Hence my question: Are we driven more by cookies than by conviction?  Christian leaders must lead out of a deep place of inner conviction irregardless of whether we get cookies for our leadership. I remember rolling out some new paradigms in the mission I lead ten years ago to the consternation of many who saw it as the flavor of the month and me as out to lunch. If I were looking for cookies they were few and hard to find. And that lasted for quite a while. But what I did have was a deep abiding conviction that where we were going was where God wanted us to go and I said often, "Do not question my resolve!"

Sometimes cookies come and sometimes they don't. We are not called to chase cookies but to move in directions that God wants us to move with conviction and resolve. If I am chasing cookies I will not press into areas that are uncomfortable with either an individual or a congregation. If I am chasing cookies I will become a servant of men rather than of God. I may even compromise my convictions in the process.

I like cookies. But I recognize that cookies don't always serve me well. Convictions serve me much better. Especially those that come from God and are shared by my key colleagues as the direction God wants us to travel. Our best cookies will come from the words of our Lord one day. "Well done my good and faithful servant."

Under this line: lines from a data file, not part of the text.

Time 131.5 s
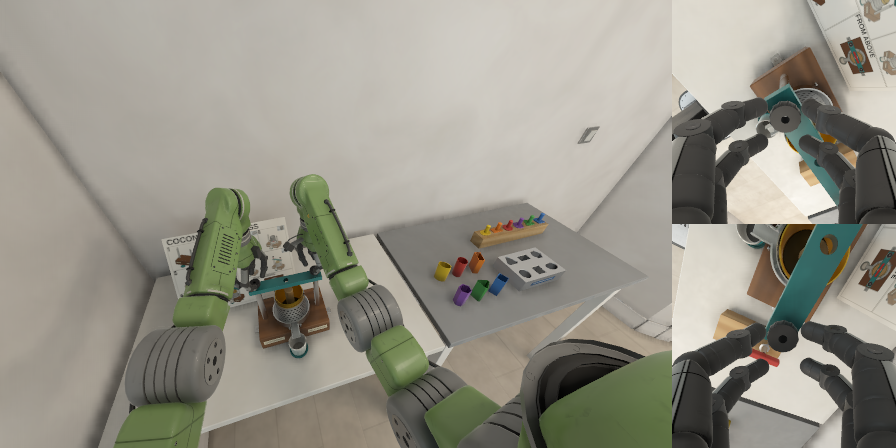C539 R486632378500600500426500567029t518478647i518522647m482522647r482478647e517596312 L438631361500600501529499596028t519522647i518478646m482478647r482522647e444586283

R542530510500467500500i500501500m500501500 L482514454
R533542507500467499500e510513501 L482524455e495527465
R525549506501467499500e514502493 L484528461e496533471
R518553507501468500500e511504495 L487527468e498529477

Wednesday, January 22, 2014

The one thing that is necessary for needed change in any organization

That one thing is not what changes are necessary or even why they are necessary. Those are easy enough to discern. 

No, the one thing that is necessary for needed change in any organization is the courage of leaders to admit the need and have the courage to act on needed changes. Without the humility to admit that change is needed - and that is humbling - and without the requisite courage to act on that need, nothing happens. 

I work with churches and ministry organizations as well as lead ReachGlobal, an international missions organization. The reason I get called in to work with other organizations is that they recognize that not all is well. They are experiencing organizational pain and are looking for solutions. 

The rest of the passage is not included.